On Tue, Apr 08, 2003 at 11:57:09AM +0200, martin f krafft wrote:
> Folks,
> 
> We are building a robot, and have been advised to use QNX
> (www.qnx.com) for that. QNX is a real-time OS that claims POSIX
> compliance. All nice and well, but I want APT and my familiar Linux
> environment.

FWIW, I have never used QNX, but I have read quite a bit about how it is
implemented, and I would go as far as saying that QNX is the only OS worth
paying for.

It is a true micro-kernel, and is great for multi-processor stuff. You can
do things like run the TCP stack on a different processor from the processor
using it for communications.

Because it is posix compilant, all the Linux utilities you are familiar with
are usually just a "make install" away.

> I know that there are realtime patches for Linux floating around. So
> I am wondering if any of you have had experience with any of those
> patches. Are they reliable and usable, and do they allow my
> controllers to run in real-time while I can still maintain the box
> with my Debian knowledge?

I've not used them, but I have read a bit about them. They range from the
extreme "run linux as a process on top of a RT OS", to "Hmm, lets see
what we can do to reduce interrupt latency". The hardest part of using these
would be figuring out how. By the time you got past the "figure out how"
phase, you would probably be committed to the point of making the problem
fit the capabilities instead of the other way around.

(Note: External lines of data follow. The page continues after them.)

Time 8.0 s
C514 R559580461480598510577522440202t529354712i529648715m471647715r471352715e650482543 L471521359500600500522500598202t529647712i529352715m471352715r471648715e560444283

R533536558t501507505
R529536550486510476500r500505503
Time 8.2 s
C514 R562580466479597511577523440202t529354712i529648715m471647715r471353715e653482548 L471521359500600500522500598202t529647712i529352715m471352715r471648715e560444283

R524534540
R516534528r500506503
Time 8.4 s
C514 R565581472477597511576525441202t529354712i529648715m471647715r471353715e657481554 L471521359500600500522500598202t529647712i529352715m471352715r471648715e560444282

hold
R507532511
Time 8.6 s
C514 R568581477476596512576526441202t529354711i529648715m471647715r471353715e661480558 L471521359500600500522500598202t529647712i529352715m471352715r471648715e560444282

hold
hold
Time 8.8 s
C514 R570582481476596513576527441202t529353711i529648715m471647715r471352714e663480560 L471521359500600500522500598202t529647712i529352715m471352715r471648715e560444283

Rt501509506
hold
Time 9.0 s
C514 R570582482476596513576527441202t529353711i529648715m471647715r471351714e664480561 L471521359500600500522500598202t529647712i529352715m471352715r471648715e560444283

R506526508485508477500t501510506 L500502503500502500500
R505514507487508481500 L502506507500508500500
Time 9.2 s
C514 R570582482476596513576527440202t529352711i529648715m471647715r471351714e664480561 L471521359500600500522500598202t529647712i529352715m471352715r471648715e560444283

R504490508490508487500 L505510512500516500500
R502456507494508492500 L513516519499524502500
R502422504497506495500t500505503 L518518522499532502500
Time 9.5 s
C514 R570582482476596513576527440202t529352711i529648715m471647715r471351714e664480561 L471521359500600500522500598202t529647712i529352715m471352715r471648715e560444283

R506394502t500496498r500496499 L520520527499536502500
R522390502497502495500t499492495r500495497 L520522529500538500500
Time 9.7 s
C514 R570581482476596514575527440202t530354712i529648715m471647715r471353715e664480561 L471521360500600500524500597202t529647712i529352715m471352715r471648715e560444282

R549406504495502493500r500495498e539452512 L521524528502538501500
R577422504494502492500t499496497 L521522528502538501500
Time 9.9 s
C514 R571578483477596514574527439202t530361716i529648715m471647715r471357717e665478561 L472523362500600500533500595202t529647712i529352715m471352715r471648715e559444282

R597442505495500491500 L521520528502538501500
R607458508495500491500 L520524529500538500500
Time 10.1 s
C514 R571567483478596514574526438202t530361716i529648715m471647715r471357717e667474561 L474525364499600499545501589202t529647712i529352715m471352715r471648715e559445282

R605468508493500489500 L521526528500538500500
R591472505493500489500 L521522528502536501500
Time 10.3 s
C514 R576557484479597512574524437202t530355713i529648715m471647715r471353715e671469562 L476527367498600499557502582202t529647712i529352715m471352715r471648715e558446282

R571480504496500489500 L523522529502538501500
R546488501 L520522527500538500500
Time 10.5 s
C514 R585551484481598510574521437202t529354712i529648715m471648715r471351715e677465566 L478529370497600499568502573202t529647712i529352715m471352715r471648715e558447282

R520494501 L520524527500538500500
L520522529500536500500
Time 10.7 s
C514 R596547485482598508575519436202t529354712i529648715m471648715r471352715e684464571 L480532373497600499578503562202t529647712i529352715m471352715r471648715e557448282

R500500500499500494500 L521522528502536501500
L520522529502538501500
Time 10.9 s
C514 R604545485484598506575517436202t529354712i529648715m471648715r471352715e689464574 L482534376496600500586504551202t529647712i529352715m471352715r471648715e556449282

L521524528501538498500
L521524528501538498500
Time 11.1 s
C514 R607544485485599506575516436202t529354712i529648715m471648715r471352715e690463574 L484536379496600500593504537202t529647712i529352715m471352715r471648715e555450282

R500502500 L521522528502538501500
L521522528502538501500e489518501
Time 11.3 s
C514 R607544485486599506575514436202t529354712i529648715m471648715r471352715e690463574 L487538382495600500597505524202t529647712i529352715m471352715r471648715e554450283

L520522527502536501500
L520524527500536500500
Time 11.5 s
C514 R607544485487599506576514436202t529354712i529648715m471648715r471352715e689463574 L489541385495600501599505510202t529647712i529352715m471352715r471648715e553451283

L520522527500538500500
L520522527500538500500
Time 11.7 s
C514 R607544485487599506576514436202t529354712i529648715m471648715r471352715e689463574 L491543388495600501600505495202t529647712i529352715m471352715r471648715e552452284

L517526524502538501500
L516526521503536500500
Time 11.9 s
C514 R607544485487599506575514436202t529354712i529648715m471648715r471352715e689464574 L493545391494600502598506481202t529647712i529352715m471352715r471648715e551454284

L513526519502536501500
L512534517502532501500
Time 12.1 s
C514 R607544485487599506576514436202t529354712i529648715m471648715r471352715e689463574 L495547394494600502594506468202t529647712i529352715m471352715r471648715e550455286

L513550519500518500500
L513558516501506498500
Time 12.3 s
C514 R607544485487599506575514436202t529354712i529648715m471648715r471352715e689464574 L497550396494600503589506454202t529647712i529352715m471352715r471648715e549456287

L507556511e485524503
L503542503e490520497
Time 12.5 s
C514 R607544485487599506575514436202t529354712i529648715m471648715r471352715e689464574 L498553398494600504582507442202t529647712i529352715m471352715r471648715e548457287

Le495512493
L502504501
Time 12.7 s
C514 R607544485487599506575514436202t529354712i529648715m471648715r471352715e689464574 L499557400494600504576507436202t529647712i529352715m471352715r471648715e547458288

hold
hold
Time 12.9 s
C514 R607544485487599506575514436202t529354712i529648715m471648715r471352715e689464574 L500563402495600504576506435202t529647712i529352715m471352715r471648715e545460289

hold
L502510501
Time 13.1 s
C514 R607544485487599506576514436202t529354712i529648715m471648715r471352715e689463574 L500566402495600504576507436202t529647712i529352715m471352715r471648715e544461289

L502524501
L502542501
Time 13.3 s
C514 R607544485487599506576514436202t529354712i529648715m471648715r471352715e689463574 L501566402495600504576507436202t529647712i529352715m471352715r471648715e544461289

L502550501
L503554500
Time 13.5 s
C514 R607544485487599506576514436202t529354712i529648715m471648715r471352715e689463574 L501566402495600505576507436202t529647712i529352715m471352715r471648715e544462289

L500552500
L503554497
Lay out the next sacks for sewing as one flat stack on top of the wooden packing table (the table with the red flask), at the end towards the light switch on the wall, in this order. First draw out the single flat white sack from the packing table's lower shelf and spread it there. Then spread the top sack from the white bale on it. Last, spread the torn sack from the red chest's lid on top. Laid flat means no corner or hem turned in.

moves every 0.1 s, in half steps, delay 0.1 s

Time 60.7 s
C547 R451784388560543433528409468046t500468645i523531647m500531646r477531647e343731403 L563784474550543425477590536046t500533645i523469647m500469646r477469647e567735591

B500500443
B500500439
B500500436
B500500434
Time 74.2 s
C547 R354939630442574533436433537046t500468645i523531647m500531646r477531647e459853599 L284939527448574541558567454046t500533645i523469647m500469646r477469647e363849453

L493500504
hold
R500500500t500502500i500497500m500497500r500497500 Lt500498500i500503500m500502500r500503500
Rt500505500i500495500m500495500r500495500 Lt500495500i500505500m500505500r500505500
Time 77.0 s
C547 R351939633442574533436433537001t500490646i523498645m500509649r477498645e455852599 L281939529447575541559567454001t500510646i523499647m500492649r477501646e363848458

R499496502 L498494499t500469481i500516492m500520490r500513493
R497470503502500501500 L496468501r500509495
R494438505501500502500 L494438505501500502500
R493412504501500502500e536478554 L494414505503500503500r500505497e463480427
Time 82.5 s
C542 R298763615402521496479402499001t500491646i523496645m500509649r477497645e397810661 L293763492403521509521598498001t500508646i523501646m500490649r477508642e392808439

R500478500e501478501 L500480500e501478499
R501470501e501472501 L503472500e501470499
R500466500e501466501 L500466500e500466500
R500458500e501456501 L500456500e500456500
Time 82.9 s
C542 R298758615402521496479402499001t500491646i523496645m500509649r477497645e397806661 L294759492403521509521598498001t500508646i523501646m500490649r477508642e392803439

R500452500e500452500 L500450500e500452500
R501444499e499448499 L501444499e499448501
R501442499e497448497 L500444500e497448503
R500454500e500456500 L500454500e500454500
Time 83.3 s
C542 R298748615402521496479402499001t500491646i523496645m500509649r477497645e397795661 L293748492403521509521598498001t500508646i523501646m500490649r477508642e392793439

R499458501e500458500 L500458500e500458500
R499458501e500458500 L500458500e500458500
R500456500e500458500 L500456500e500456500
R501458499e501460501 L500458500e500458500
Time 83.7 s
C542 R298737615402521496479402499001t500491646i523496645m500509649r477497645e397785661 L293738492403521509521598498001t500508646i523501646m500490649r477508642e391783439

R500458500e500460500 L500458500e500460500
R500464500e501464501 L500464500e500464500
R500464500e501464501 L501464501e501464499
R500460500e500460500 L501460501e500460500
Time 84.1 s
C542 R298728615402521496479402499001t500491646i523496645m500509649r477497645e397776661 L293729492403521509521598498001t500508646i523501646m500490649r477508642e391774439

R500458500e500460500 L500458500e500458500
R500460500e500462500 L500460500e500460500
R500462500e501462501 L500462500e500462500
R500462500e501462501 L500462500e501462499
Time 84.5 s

> Lastly: does anyone have a good document covering realtime, what
> it's needs are, and what it does? I know that realtime means that
> processes don't get put in a queue but run immediately. How that
> works with a multi-tasking OS is a bit foggy to me. Moreover, what's
> the difference between a process on a realtime OS, and one with
> nice -20?

This is probably one of those "if you have to ask, you probably don't need
it" questions.

"real time" has become a bit of a buzz-word bandied around by marketing
types taking advantage of it's vaugeness.

I "grew up" in an environment where OS schedulers were an unknown you
couldn't trust (or just unknown), so you wrote your own. We would be running
digital filters on 1ms sample intervals, and you would pad any branches with
no-ops to ensure deterministic execution times. If you didn't sample at
exactly 1ms intervals, the variation _could_ trigger frequencies in the
filters that would throw things out wildly <insert old-geezer whistful
eye-glaze>.

(hard) real time is all about deterministic behaviour. It doesn't matter if
it takes 500us to service an interrupt, as long as it _always_ takes 500us
to service the interrupt. You can then take this into account in your
design. If you want a task to run every 2ms, you want it to be every 2ms +-
1us, not every 2ms +- 1ms.

With modern RT OS's, the bit about "don't queue, run immediately" is
probably wrong. They would probably still queue, they would just have better
prioritising (and pre-empting of lower priority tasks) so that you can
gaurentee certain responce times to tasks that need it. Even the best RT OS
can be overloaded if you try to run more than it can handle. Ironically, non
RT OS's are often more efficient with the CPU because they prioritise "more
work done" over "work at the right time". 

Thanks for the oppertunity to ramble... sorry I couldn't offer anything useful.